Without further ado, the next morning we started for Bishnupur, once a thriving town with majestic temples under the reign of the Malla dynasty during the 17thcentury. History allures me and places with a historical imprint ignite an unguarded interest in me. Automatically I started caressing the strap of my camera all the way on the car till we finally reached our destination and beheld a most mesmerizing view.
Sheltered in the corners of the silent town are some of the most exquisite temples built with laterite or red bricks in terracotta tiles holding some of the most intricate designs and impeccable carvings were dextrously done by our prodigious ancestors depicting scenes of Ramayana and Mahabharata.
The temples were mainly Ek-Ratna or Pancha-Ratna style with sloping roofs curving towards the top over the sanctum-sanctorium. The exquisite terracotta works of Shyam Rai temple with its immaculate precision and the highly captivating Madanmohan temple with the typical Bengali chala-type roof surmounted by a single tower enthralled me the most and I could only stand there silently venerating the caliber of our sculptors who were in no sense lesser than Michelangelo but are bereft of their due recognition.
The picture of the temples now somewhat stranded and vacant, standing silently amid the coarsely grown grass with a little flock of scattered tourists here and there portrayed a picture of abandonment and desolation, amplified by sharp contrast to their once glory in the thriving Malla dynasty days.
At that very moment, I pledged to write about them, to make people cognizant of the hidden treasures sheltered in the remote corners, and hoped, with proper advertisement and recreation centers like hotels and restaurants, the lost grandeur of this magical place can be reinstated.
Nurturing a penchant for history, I read about the Nagara styles of temples and was mesmerized by merely seeing pictures of Dilwara temple of Mt Abu and Kailash temple of Ellora and was glad that this trip only enriched my experience further.

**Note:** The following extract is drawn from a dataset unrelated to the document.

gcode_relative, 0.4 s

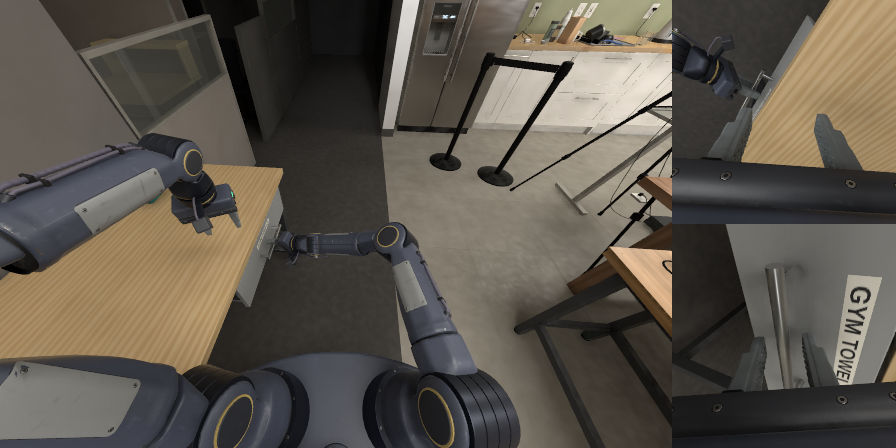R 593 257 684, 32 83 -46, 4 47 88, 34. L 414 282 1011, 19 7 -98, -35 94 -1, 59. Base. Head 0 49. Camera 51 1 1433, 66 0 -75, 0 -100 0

The trail of perspiration running down my neck or the permanently curved eyebrows shielding the blazing sun was long forgotten as my concentration lay in fastidiously positioning my camera lens to take the best pictures.
As evening descended we decided to head home, all immersed in their own reverie, a pleasant silence playing in the car and suddenly my dream garnered much relevance. I returned home with a treasure trove of experience and a tranquil mind, our small trip evolved into an unexpected beautiful memory and I smiled subtly at the yellow-rimmed horizon.